Uruguayan journalist Fernando Ravsberg, a BBC Havana reporter, was interviewed recently in Madrid by Emiliano Cotelo concerning the controversial dialogue initiated between the Cuban government and the top hierarchy of the Catholic Church in Cuba. Ravsberg’s answers, at times ambiguous and always highly partisan, reflect the contempt he feels for this country and for Cubans, as well as the profound ignorance of Cuban history and the aspirations of its people. Ravsberg is not the essence of a journalist, but a propagandist of the Cuban regime and, as such, an uncompromising critic of the dissent and civic outbreak that has started to gain strength in society, sectors very harshly persecuted and harassed in the Island that are struggling to maintain the economic, political, and social rights of all Cubans despite the harassment and repression of which they are victims, while “informers” such as the correspondent in question either look the other way or prefer to reinforce the official discourse by fabricating an imagined reality.

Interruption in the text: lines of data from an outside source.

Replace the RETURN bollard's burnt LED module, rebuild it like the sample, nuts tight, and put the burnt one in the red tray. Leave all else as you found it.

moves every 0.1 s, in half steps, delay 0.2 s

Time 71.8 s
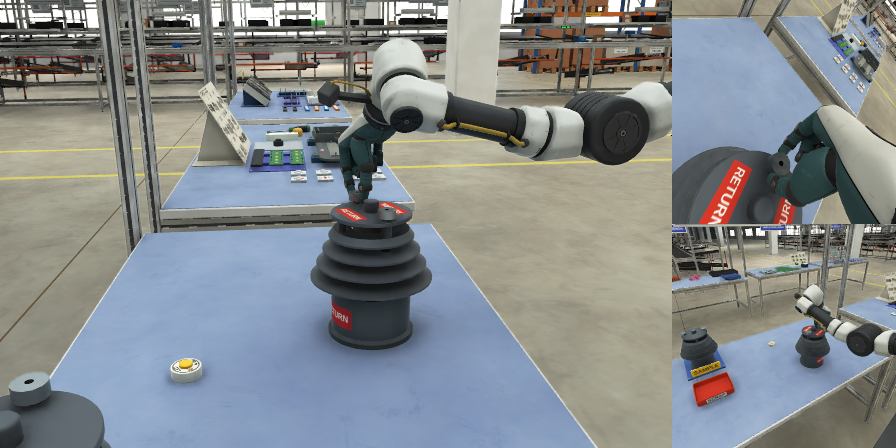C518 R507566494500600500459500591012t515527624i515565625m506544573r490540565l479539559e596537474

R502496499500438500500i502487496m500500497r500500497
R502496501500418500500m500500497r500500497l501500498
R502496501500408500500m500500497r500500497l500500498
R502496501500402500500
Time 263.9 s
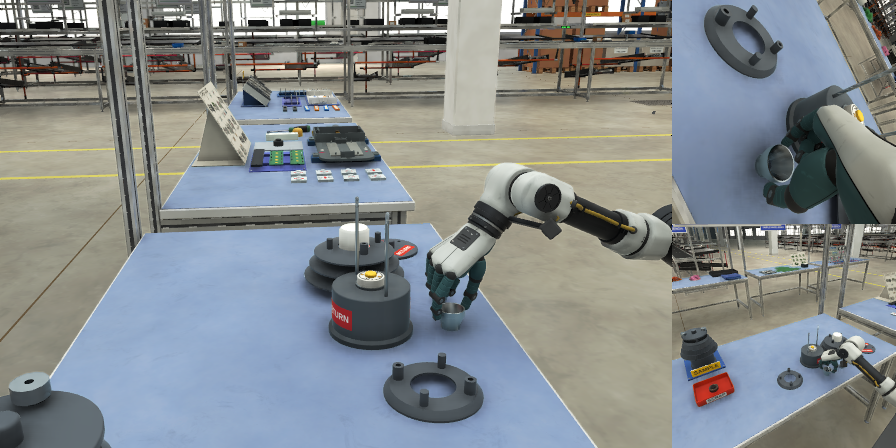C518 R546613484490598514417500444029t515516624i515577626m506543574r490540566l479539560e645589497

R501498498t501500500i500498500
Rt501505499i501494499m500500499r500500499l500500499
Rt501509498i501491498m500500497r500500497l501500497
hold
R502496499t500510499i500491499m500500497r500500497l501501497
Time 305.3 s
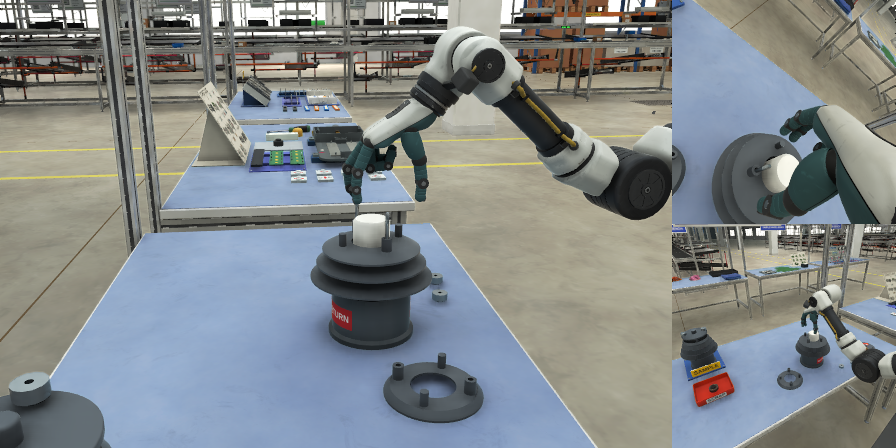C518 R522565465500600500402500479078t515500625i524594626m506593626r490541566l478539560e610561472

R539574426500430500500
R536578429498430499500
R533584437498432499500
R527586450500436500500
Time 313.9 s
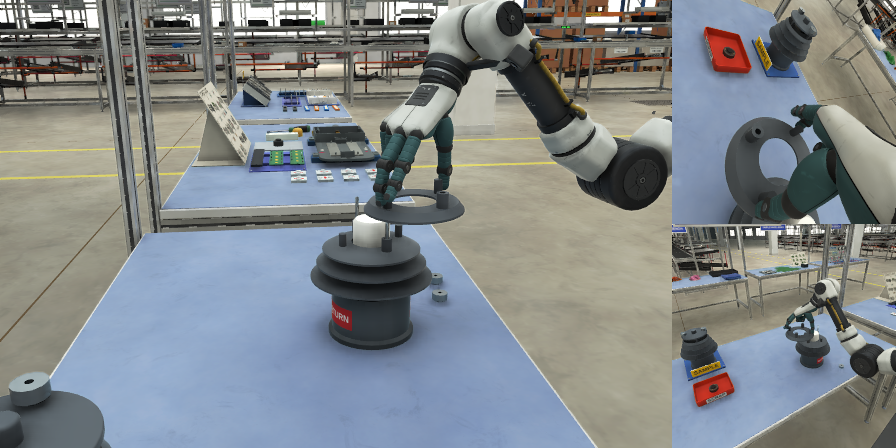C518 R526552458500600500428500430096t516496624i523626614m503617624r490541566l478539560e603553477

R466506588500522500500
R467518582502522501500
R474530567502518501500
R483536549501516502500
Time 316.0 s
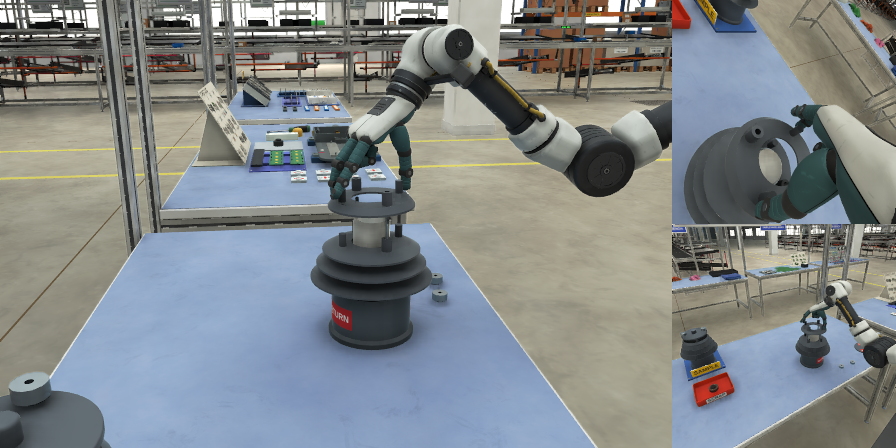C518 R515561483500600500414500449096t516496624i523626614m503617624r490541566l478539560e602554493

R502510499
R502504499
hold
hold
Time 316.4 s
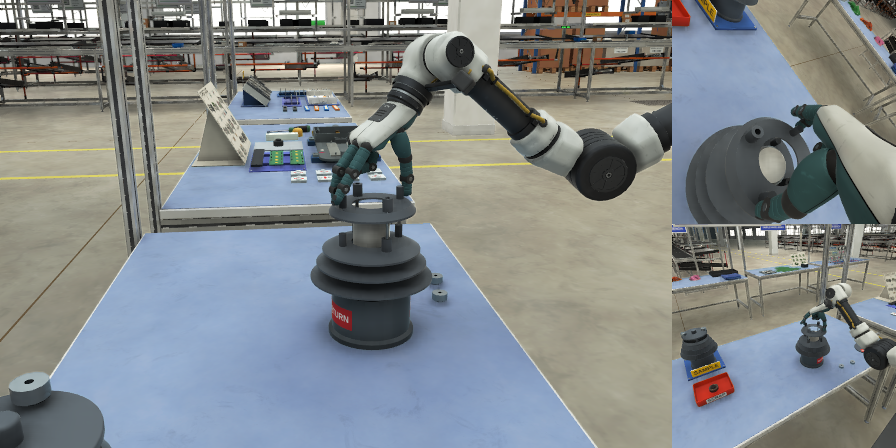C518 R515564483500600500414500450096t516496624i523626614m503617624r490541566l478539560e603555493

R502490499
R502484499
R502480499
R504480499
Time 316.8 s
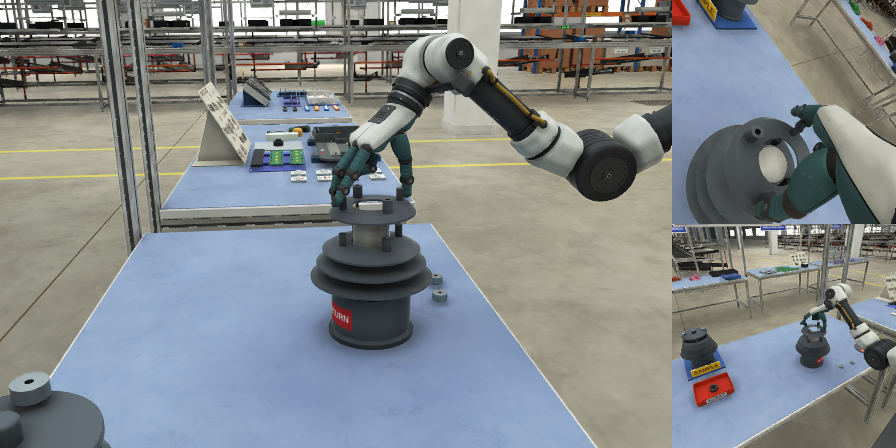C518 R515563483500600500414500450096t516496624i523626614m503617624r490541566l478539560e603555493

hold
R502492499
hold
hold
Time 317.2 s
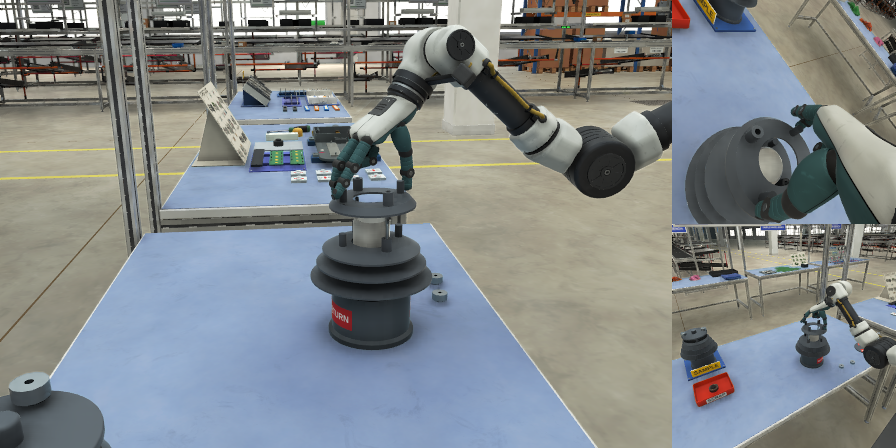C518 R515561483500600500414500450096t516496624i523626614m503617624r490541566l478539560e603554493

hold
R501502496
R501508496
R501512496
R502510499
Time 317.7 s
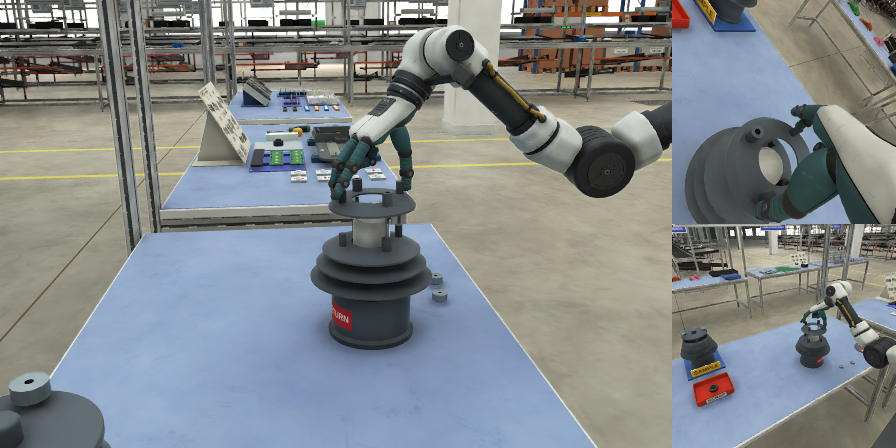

What is that “Cuba” that Ravsberg reports about, and what benefits does he get from it? Only he could answer this. We have already read on other occasions his very personalized Cuban scenario analysis and his peculiar versions in interviews he has done, so it is not so surprising this time that the brilliant correspondent of the BBC paint us a Cuba that Cubans themselves do not know and, to top it all, that he should exceed his ominous functions. It often happens that some clever foreigners like him need just a little bit of time in the Island and a couple of questions that they claim to ask around to master Cuban issues. It’s as if the tropics overheat their brain and they lose the ability to discern. Now Ravsberg not only misrepresents the Cuban reality, but also comes out as an expert in sociology and social psychology of Cuba, mainly in terms of politics and religion. An analysis of such nonsense would be extremely long, so I think it’s best to make only some remarks in order to correct a little the compass of this disoriented reporter, who, as the old popular saying goes, can’t see the forest for the trees.
The BBC correspondent in Cuba states that the government does not give value to dissidence “because it receives money from abroad.” I don’t know if this government has provided Ravsberg with the evidence of such emoluments received by “the dissidence”, since the Cuban people have never been shown any concrete evidence of this, unless we take into account the unilateral declarations of the official beefeaters (and unofficial ones, such as Ravsberg). On the other hand, who can be classified as “dissident” to the clever correspondent? In general, in that wide tuning fork in Cuba are included the opposition parties as well as the independent journalists, the alternative bloggers and whoever does not abide by government guidelines. If this is the case, I feel authorized to deny such a claim: at least one large group of bloggers who are close to me and I, among other “dissidents” do not receive any money from abroad. The Cuban government, on the other hand, not only has gotten all kinds of resources for decades (which it still receives and squanders) but –in addition- applies an abusive tax on relatives’ remittances and on any other kind of income Cubans may receive from abroad. With this in mind, it follows that the government also benefits from the alleged foreign funds destined to the internal dissidence, as I’m sure Mr. BBC Correspondent knows.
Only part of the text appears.